Le Contemporain soutient le roman humaniste et sensible de Maxim Schenkel

Un roman pour réenchanter la paix : Maxime Schenkel ou l’espoir en héritage

■ Maxime Schenkel.
 

Par Yves-Alexandre Julien – Journaliste Culture.

Un jour, nous vivrons ensemble, le premier roman de Maxime Schenkel, publié par les éditions Une autre voix, surprend, émeut et interroge. Par son titre d’abord, promesse d’un avenir pacifié dans une région fracturée par des décennies de conflits. Par son auteur ensuite, trentenaire autodidacte, ancien footballeur devenu écrivain par idéal. Par sa matière enfin, brûlante entre toutes : l’histoire d’une famille palestinienne sur trois générations, confrontée à l’exil, à la guerre et à la persistance de l’espoir. Ce récit romanesque, à la fois pudique et engagé, évite les pièges de la simplification idéologique pour offrir une fresque sensible, inspirée d’une vérité historique souvent occultée.

 

Le sens du projet de Schenkel : restituer une humanité à ceux qu’on déshumanise, relier l’histoire et l’avenir, et croire — encore — qu’il n’est pas trop tard pour vivre ensemble.

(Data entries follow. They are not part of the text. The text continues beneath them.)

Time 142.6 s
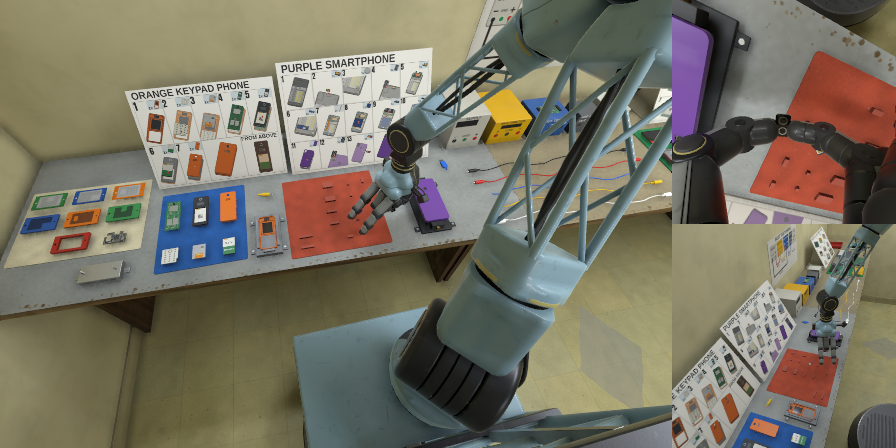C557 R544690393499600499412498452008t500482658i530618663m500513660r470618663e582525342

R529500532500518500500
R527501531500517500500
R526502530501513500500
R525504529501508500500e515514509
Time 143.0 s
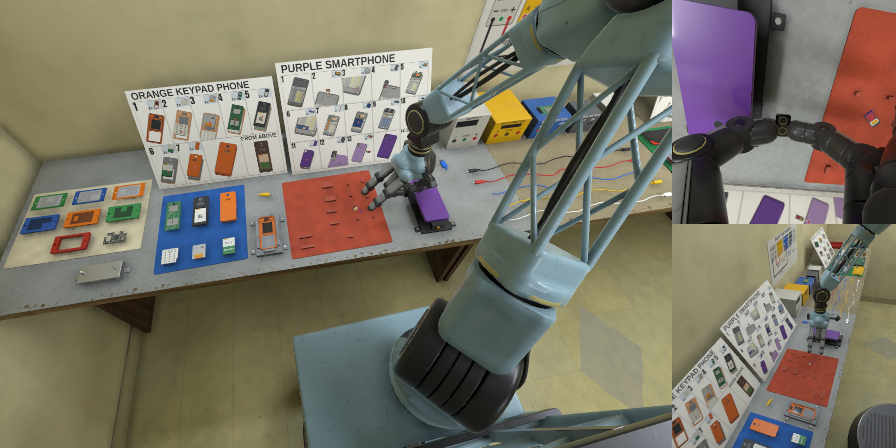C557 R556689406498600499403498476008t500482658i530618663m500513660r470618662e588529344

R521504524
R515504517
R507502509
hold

Trois générations palestiniennes à la lumière de l’Histoire et du fracas de l’actualité

Il faut du courage, aujourd’hui, pour écrire un roman sur la Palestine. Non un pamphlet, non un tract, mais un roman au sens le plus fort du terme : un récit d’hommes et de femmes, d’amour et d’exil, de chair et de mémoire. C’est ce que parvient à faire Maxime Schenkel, jeune auteur de 32 ans passé par les terrains de football avant ceux de la littérature, dans Un jour nous vivrons ensemble, premier roman publié chez Une autre Voix, maison résolument hors des sentiers battus. En trois générations — Hassan, Amine, Ali — l’auteur retrace, à hauteur d’homme, le long désastre d’un peuple jeté hors de l’Histoire, et pourtant toujours debout, comme ce jeune garçon renversé mais triomphant sur la couverture.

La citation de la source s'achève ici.